Aqui estudam e convivem as filhas das famílias mais tradicionais da elite de
Pernambuco, da Paraíba, do Rio Grande do Norte, de Alagoas, de Sergipe e da
Bahia. Vejo pelo registro do nascimento da menina que não consta o nome do pai.
Isto cria a impossibilidade de aceitarmos a sua filha como nossa aluna. Se as
outras famílias souberem não irão concordar que as meninas convivam e durmam no
mesmo quarto em que dorme uma menina filha de pai desconhecido – afirmou em tom
severo a Irmã Olívia.
-
Tenho que lhe contar a verdade. Esta menina é filha de um pecado que eu cometi
aos 22 anos de idade. Ela não tem culpa de nada. Eu conheci o pai dela, médico
e plantador de algodão, o Dr. Costa, amigo do meu irmão comerciante que mora na
cidade de Campina Grande. Ele era viúvo. Começamos um namoro autorizado pelo meu
irmão Willison. Eu pequei contra a castidade e a fraqueza da carne fez eu me
entregar a ele. Foi só uma vez. Na semana que eu descobri que as regras não
desceram, ele morreu assassinado por um empregado da sua fazenda. Não deu tempo
da gente se casar e nem da menina nascer para ter o nome do pai no registro –
Sônia apostou tudo na mentira da viúva putativa, do futuro marido assassinado, do
casamento frustrado pela fatalidade, a fim de salvar a matrícula da filha na Maison
do internato. Percebeu que estava indo por um bom caminho.
-
Mas aqui é um colégio e um internato que custam muito caro. Como a senhora vai
fazer para pagar as contas da mensalidade da escola, dos livros e do material
escolar, da hospedagem, da comida, dos enxovais e das outras despesas que a
menina vai precisar fazer? A senhora é uma mulher sozinha, sem marido. Tem
dinheiro pra pagar essas contas todas? – questionou a Irmã Olívia.
Sônia
percebeu que poderia dar volta por cima e subiu no salto.
-
Irmã Olívia, a senhora ainda não me conhece. Eu sou uma mulher muito conhecida
e muito respeitada em João Pessoa. Sou proprietária da maior e mais importante
panificadora e doceria da capital da Paraíba, a Padaria Triunfo.
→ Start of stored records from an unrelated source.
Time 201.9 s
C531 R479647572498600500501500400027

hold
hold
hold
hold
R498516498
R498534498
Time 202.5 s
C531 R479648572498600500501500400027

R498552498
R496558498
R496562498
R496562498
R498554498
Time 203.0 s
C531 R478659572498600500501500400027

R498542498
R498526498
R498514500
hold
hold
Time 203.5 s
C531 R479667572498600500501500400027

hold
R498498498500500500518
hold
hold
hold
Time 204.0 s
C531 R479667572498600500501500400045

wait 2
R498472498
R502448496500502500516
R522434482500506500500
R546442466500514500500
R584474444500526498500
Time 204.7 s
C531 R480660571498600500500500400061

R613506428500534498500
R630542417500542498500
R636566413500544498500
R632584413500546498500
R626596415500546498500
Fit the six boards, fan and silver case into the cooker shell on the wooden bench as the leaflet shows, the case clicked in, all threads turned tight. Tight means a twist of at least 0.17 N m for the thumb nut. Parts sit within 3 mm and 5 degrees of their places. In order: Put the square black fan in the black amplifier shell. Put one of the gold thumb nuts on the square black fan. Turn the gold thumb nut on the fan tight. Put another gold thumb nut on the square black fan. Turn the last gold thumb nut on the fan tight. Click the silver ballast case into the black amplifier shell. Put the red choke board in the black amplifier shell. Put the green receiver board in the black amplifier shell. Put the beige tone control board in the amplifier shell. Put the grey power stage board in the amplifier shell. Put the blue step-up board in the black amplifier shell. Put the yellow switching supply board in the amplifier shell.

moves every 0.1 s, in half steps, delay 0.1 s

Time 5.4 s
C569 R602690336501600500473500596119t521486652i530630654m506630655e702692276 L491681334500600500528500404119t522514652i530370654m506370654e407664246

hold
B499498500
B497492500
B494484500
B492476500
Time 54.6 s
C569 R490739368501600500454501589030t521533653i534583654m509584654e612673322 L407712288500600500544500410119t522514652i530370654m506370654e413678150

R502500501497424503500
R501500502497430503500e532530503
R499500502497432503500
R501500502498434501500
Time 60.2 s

Trabalhei
muito para ter o que eu tenho. Dinheiro pra mim não é problema. Eu sou cristã,
sou católica e estou acostumada a fazer doações à Catedral de João Pessoa que
valem mais do que o custo de um ano aqui na Maison do internato. Vou lhe
fazer uma sugestão: aceite minha filha e eu pago adiantado o ano inteiro das
mensalidades escolares, o ano inteiro da hospedagem e da comida. A senhora terá
em mim a mãe de uma aluna sempre disposta a colaborar financeiramente como
todos os pedidos que essa instituição me apresentar – o discurso de Sônia soou
como música aos ouvidos da Irmã Olívia. O vil metal sensibilizou a religiosa.
-
Eu vou abrir uma exceção. Já percebi que a senhora é uma pessoa de bem, de boa
família, uma boa cristã, uma mulher de vida retilínea que apenas cometeu um
pequeno deslize e uma mãe de família sempre muito dedicada e zelosa com a
formação da sua filha. Nosso compromisso cristão jamais deixará a sua filha desamparada
e sem uma boa formação. As aulas começarão dentro de uma semana, mas a menina
já pode dormir aqui a partir de hoje. Algumas internas cujas famílias vivem em
lugares mais distantes já estão chegando, tem umas cinco internas que chegaram
esta semana. E, a partir de hoje até a próxima segunda-feira chegarão as
outras. Vou mandar agora mesmo a nossa Tesoureira fechar todas as contas do ano
inteiro. A senhora pode procurar o seu banco e pagar até a próxima segunda-feira.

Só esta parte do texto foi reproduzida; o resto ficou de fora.